Gold will continue to enjoy safe-haven status and sustain an upward trend in near future due to challenging environment across the globe in the wake of the Covid-19 pandemic, experts say.
The commodity analysts believe that any development and issues related to transportation of the Covid-19 vaccine, performance of global economy as well as US Treasury yields will massively influence the yellow metal price in 2021 and 2022.
“The yellow metal prices will trade in the range of $100 an ounce at the current price level to trade between $1,800 to $1,920 in 2021,” say economists.
With the rollout of the Covid-19 vaccine worldwide, analysts believe that this will bring confidence into the global economy, hence, central banks will lift interest rates and that could put pressure on the price of the commodity.
Gold price closed at $1,814 an ounce on Friday. The yellow metal is down by $101 an ounce, or 5.3 per cent, in the last 30 days and $256 an ounce or 12.4 per cent in the last six months. It was up by $249 an ounce, or 16 per cent, during the last year.
“Gold prices will likely remain close to their current levels in 2021. On the one hand, the global economy is expected to rebound robustly as the impact of the pandemic and subsequent lockdown measures fades. Positive news on the Covid-19 vaccine front in recent weeks should be further raising economic prospects for second half of 2021 and will likely continue to support investors’ appetite for risk ahead, boding poorly for safe-haven demand and gold prices,” said Steven Burke, economist at Focus Economics.
He said any logistical challenges to distribution of the Covid-19 vaccine to the masses and emergence of second strain of the virus could push safe-haven demand and gold prices higher.
A consensus forecast by Focus Economics analysts projected gold prices to average $1,889 per troy ounce in fourth quarter of 2021 and $1,823 per troy ounce in fourth quarter of 2022. The troy ounce is the equivalent of 31.10 grammes, whereas the ounce is the equivalent of 28.349 grammes.
“Markets have already begun pricing in the rollout of the Covid-19 vaccines to the most vulnerable from late December and around mid-2021 for the masses. Gold prices would likely fall if the vaccine is rolled out faster than currently anticipated and concerns surrounding its transportation and distribution do not materialise,” Burke said in the latest report on gold prices.

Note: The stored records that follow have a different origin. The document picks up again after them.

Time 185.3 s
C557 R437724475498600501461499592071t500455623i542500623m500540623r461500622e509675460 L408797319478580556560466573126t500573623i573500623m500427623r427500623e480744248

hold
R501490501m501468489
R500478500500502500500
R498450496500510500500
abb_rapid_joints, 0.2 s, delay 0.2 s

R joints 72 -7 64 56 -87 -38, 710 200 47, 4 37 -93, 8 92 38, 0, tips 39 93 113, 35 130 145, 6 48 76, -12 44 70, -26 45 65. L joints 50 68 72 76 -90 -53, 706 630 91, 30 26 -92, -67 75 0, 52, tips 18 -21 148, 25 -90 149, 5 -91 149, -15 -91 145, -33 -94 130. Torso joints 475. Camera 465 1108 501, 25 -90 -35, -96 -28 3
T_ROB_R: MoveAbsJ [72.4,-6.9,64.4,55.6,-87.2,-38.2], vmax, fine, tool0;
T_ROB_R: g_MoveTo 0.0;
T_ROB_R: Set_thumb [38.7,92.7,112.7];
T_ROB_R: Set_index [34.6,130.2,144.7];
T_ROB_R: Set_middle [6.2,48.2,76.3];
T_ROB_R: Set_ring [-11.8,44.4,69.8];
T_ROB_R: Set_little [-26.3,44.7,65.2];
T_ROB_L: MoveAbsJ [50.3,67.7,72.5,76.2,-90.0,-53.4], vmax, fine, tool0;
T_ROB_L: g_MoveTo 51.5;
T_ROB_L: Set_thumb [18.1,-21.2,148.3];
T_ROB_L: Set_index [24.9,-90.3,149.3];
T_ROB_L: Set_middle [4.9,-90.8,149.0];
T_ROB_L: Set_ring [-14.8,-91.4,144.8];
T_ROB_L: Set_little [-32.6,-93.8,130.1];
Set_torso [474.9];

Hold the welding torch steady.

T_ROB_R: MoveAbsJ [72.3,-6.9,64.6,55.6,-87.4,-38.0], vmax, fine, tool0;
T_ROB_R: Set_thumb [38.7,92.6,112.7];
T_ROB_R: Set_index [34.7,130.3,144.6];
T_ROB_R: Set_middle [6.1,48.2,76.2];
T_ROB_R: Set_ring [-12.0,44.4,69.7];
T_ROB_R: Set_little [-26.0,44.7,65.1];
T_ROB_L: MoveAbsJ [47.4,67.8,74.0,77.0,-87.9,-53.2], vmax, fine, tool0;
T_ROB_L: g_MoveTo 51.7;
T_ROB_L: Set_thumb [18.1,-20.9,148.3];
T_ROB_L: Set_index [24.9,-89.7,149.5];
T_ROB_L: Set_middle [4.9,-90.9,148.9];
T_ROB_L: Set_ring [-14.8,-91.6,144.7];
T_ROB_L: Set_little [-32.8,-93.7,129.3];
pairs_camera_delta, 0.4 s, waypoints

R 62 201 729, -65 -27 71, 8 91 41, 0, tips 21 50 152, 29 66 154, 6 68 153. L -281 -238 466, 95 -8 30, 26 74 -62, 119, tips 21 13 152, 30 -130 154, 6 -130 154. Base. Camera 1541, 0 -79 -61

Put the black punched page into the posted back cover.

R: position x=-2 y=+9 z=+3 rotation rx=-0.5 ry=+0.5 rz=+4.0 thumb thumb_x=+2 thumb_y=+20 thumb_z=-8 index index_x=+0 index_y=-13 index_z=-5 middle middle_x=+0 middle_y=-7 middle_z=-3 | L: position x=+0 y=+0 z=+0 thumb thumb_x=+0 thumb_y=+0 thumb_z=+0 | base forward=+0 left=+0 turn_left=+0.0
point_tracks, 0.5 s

He said any change about the impact likely to be stronger on the upside if a vaccine is not readily available by at least mid-2021. However, an array of downside risks to the global economy will still continue to support gold prices over the next couple of years
Maurice Gravier, chief investment officer, Emirates NBD Group, sees yellow metal’s fair value at $1,920 at the end of 2020.
“We think gold should be worth a bit higher under our scenario. We may see blip in inflation expectation and interest rates during the year. If we see real interest rates rising, it is going to be bad for the gold. We are overweight on gold because it is a very nice asset to have in a diversified portfolio, not a standalone bet,” Maurice told Khaleej Times in an interview on Sunday.
Maurice sees a rally in risk assets in three to six months with interest rates a bit higher because of because of trust economic in recovery. “It could be an opportunity to take a dip in developed markets stocks and buy gold on lower rates,” he added.
Emirates NBD Research said in a note on January 11, 2021 that the near-term outlook for gold will be linked to how strongly US Treasury yields continue to rise, barring any political surprise that could see a flight to safety.
It expects yields to move upward over the course of the year in line with improvements in the economy, both in the US and elsewhere. That will weigh on gold and other precious metals, taking them lower from current levels.